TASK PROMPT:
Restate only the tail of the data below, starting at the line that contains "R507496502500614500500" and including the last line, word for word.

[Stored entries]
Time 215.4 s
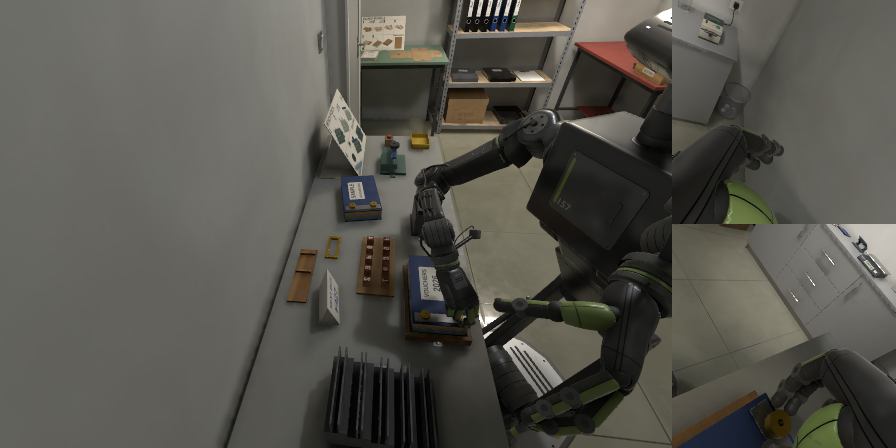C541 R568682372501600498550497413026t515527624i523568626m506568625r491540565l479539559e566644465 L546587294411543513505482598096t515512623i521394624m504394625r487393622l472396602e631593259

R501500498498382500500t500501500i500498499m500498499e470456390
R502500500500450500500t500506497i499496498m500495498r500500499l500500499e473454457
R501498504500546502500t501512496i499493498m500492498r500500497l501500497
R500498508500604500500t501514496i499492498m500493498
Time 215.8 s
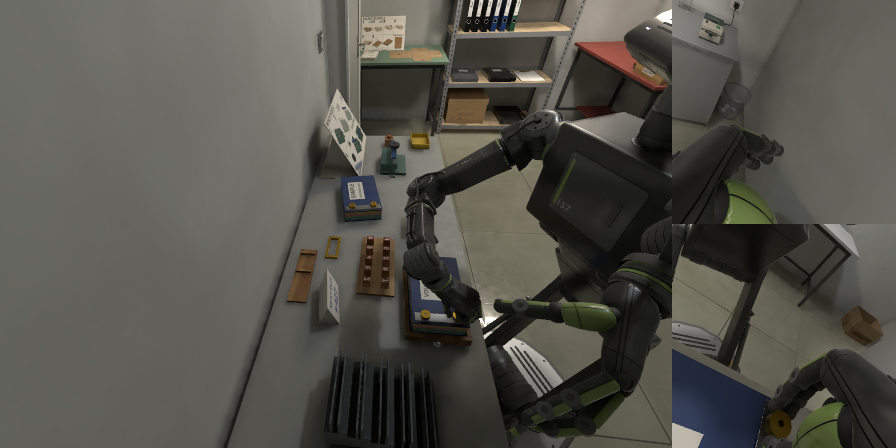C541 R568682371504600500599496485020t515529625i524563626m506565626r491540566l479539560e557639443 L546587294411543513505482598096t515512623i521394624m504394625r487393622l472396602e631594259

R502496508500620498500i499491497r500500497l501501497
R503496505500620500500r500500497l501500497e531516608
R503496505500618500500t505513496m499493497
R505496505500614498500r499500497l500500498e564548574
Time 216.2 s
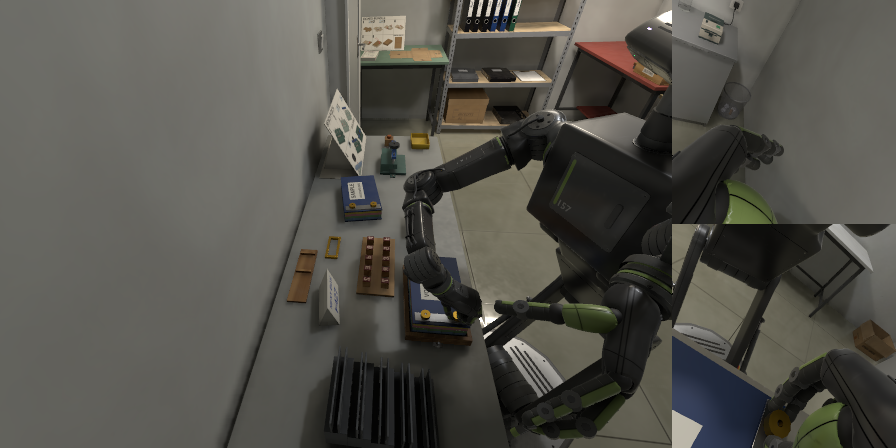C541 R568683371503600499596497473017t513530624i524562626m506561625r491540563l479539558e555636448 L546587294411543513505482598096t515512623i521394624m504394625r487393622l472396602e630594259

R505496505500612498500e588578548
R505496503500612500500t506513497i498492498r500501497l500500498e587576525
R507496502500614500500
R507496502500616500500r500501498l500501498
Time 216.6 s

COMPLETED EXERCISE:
R507496502500614500500
R507496502500616500500r500501498l500501498
Time 216.6 s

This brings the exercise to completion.